昨日で「芝山仁王尊 観音教寺」の境内紹介は終わりましたが、もう一つ、どうしても外せない「仁王門」。
「仁王門」の紹介は一通り終わっているのにと思われそうですが、残したものは、実は彫刻の数々。 寺社彫刻が大好きな私にとって、この「仁王門」は、いつまで見ても見飽きない彫刻の宝庫。 「懸魚」に踊る龍にはどうやら翼があるようで、とすればこれは伝説の霊獣「翼竜」。四龍を率いる龍の王たる存在。
「斗栱(ときょう)」の隙間部分にさり気なく掘り込まれているのは「木菟(ミミズク)」の彫刻。
古来より木菟は魔除けと幸福をもたらす鳥とされており、壁にその所在場所が記されていました。 それにしても何と言う素敵な遊び心でしょうか😄 彫り上げた時の職人の顔が目に浮かびます。
畳敷きの内陣の奥に収められている「お仁王様」。早朝ゆえか内陣の扉は固く閉ざされています。 残念ながら「お仁王様」は拝観できませんでしたが、代わりに扉に彫刻された龍は全部見ることができました。
一見同じように見えて、実は全ての龍がそれぞれ異なった姿を見せて、小さな升目に収まっています。高みを見上げるもの、飛翔せんと身構えるもの、固くわが身を丸めたまま息を潜め何かを待つもの。おそらく全ての龍にそれぞれの物語があるのでしょう。
寺社彫刻の大スター的存在とも言える「龍」は、通常だと左右の門にあたる場所の上にもいます。 その行く手にあるものの確かな存在を見知っているかのように、ひたすらに前を向いて進む「龍」。
一方、何度も何度も後ろを振り返る「龍」。その目線の先にはひたすらに着いてくる小さな「龍」の姿があります。 伝説の霊獣とされる龍ですが、こうして彫刻に現された姿には万物共通の親子の慈愛が感じられます。
「龍」に負けない寺社彫刻の花形は、貫から下界の四方を見下ろす獅子たち。こちらも流石の迫力。

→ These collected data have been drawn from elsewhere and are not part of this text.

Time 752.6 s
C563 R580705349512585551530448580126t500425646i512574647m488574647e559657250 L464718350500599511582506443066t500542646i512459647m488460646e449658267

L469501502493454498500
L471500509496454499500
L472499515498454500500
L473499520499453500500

古来より「獅子」は守護に長けた霊獣として、神社仏閣の様々な場所で活躍しています。 ついでに書いちゃうと、神社に良く見られる狛犬では、角が無いものだけを「獅子」と呼びます。
木組みの僅かな隙間に掘り込まれた唐獅子と牡丹、獅子は神威ある霊獣、牡丹は百花の王で、この取り合わせは最強とされています。
大切な建築物に「水」に関わるものを彫刻するのは、火災除けのまじない的意味合いからとされます。 「波間に遊ぶ千鳥」は、そうした意味も含めながら、なおかつ装飾性を失わない美しい構図。
これも同じ意味合いを持ちますが、特に玄武は四神獣の一つ。守護と火防を併せ持っています。
実際にはもっと多彩な彫刻があるのですが、それを収めるには私達の腕とカメラでは役不足😔 それでもファイルに保存したアルバムを見返すたびに、その時の記憶は鮮明に蘇ってきます。